# SPL XLL Practice: Excel Interval Association

Sometimes in work, it is necessary to fill in different values based on different interval gears. For example, in the student evaluation system, there are excellent or good based on different score interval; the shipping cost is calculated based on different prices among different weight ranges. In Excel, it is generally necessary to use multiple nested IF or lookup functions to implement, which is cumbersome and prone to errors. Here is a simple and easy-to-use method, using the Excel plugin SPL XLL. SPL XLL has rich data operation functions that can solve many complex Excel problems. In interval association, the pseg() function is usually used to return the position sequence number of the data to be searched in the intervals.

For example:

## 1. Directly write formula for interval association

The data is as follows:

Calculate the price of column B based on the purchase quantity in column A. The calculation rule is that different quantity intervals correspond to different prices, as shown in the table below:

For cases with few intervals, the formula can be directly written.

Write in cell B2:

``````=spl("=[15,13.75,13,12.5]([30,50,100,300,500].pseg@r(?1))",A2)
``````

As shown in the figure:

?1 represents the data parameter to be passed in, which refers to A2, which is 221.

First, use the pseg function to calculate which segment number A2 is located in the interval [30,50,100,300,500], and then retrieve the corresponding segment number’s price from [15,13.75,13,12.5] to return. Here 221 is located in the third interval of 100-300, the psge() function will return 3, and then retrieve the third one from the price list, which is 13.

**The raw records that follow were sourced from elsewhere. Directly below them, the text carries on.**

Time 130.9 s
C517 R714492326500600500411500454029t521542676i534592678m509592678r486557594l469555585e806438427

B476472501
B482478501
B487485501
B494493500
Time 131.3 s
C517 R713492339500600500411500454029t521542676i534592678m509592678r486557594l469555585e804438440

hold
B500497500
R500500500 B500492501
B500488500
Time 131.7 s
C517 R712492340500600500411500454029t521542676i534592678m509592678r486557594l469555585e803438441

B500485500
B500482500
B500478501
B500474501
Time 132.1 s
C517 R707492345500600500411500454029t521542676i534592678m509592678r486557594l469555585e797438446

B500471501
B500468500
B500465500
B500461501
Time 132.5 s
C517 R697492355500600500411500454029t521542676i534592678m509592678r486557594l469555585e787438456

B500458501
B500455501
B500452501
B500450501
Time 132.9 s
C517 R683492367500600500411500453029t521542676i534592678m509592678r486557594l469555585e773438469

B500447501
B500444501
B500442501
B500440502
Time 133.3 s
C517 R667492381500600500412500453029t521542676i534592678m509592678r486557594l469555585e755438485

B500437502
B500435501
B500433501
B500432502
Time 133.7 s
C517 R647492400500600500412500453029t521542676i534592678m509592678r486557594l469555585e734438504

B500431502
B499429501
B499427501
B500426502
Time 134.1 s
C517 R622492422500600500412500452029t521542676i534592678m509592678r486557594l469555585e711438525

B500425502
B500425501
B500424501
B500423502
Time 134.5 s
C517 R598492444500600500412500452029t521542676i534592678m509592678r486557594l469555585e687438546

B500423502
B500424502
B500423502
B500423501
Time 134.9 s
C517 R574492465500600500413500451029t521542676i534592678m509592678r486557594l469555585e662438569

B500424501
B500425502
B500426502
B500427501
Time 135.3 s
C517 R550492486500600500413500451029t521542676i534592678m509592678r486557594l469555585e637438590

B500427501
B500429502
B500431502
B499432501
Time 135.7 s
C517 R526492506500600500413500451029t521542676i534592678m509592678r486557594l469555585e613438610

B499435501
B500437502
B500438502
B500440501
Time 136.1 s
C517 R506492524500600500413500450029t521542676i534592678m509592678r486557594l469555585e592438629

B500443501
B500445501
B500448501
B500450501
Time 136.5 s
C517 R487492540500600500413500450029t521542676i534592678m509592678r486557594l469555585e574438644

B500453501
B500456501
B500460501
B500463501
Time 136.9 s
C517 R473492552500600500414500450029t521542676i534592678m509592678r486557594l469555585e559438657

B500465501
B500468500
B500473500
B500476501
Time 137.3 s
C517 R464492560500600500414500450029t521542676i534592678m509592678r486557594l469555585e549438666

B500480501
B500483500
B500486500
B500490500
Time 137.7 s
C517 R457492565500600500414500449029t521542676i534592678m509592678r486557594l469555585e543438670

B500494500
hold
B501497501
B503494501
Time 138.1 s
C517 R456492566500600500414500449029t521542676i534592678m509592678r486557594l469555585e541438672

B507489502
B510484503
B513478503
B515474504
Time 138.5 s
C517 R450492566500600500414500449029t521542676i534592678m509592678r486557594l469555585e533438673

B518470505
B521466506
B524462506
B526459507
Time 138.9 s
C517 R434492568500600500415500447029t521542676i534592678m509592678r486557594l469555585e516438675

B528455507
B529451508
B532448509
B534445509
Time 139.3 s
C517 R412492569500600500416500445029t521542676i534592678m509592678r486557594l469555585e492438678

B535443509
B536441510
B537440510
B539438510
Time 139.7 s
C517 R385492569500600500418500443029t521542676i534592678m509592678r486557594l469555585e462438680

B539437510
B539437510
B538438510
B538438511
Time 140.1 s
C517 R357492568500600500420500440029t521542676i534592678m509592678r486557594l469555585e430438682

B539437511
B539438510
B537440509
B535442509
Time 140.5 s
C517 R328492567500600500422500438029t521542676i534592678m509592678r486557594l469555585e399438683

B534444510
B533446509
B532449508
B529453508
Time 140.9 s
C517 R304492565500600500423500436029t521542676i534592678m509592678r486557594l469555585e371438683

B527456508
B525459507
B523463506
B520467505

@r represents the front opening and back closing of segmented intervals.

Return result:

Then drag and copy B2 to each cell:

## 2. Use the association table to implement interval association

The psge() function can also be used for association with table parameters.

For example, there is the following data:

Calculate the values of the Price column in Sheet2. The calculation rule is to use Quantity to search in Sheet1, if the quantity is greater than StartQuantity and less than or equal to EndQuantity, return the Price of this row. Write the code in B2:

``````=spl("=E(?1).segp@r(StartQuantity,?2).Price",Sheet1!A\$1:C\$5,A2)
``````

Similarly, ?1 and ?2 represent the data parameters to be passed in, here referring to Sheet1!A\$1:C\$5 and A2 respectively.

The whole statement represents finding the segment number of A2 in the StartQuantity column of Sheet1, and then retrieving the price of the corresponding segment number row to return.
The result is shown in the figure:

Similarly, drag B2 and copy to each row:

Using SPL XLL for interval association can avoid racking your brain with multiple IF statements. The code is intuitive, easy to understand, and very user-friendly.

Of course, SPL XLL also has many useful features, such as set operations, group calculations, batch processing, and so on. Using it to assist Excel can double work efficiency in seconds.